To never attempt is to always fail. It's possible the trying provides the adrenalin. I have fun with myself at the words I come up with. It's my inexperience at typing. I might start a screwed up word book. How about Glen Views Terms and Slang. Ah Oh ! (maybe a might too close to Sling Blade). How about "Dancers In My Head". "Maybe, Let's Play Peek A Boo In My Brain."                        


  1. I haven't finished reading this post, but when I read this line just now "No I do not have schizophrenia" I had to laugh and laugh, because I just wrote that about myself yesterday and I had not read this post of yours at the time. Are you sure you are not my long lost brother??? Hmmmmm

    I swear some of things you say at times sound so much like me..........wait..... I feel the makings of another story or book or something.

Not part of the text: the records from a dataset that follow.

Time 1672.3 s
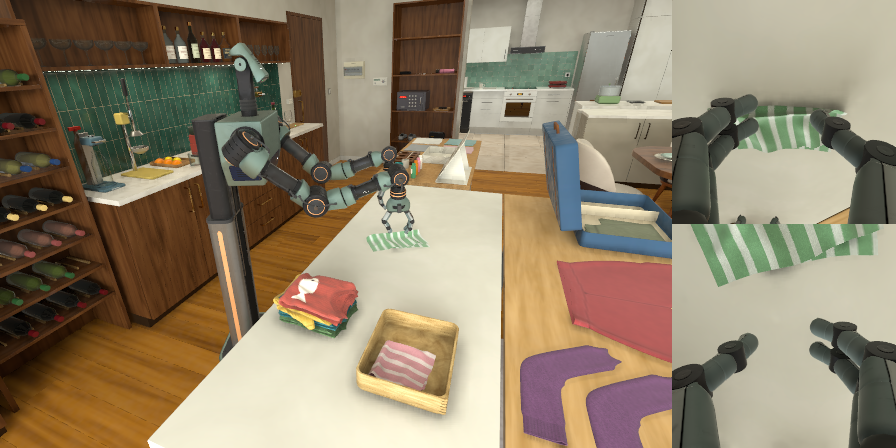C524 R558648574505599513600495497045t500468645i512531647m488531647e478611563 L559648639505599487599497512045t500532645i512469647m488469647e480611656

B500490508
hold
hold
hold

I better shut up, you might steal my idea hahaha!! Ok, back to reading.........

  2. Ok, now it is getting scary........ Now I read this line "she presents a beautiful smile, 1.5 tons of bondo and a handful of "OXYCOTIN". (They take us for oxy-morons)". Well now, I thought that oxycotin-oxymoron joke I made on a comment to you awhile back was from MY mind.......original..... but NO, here I am reading this from you, something you wrote in 2010 and today is the first time I read it. Alright, something is up, am I one of those people in your head??? hahaha. Maybe I am not real after all. Oh my, I feel like I am going crazyyyyyyyyyy *laughing*

    Well, yeah, I think you are my twin brother and we were separated at birth, maybe we were conjoined twins at that hahaha!!! oh wait, I don't think a boy and girl can be conjoined... anyway, how interesting and weirdly strange this all is.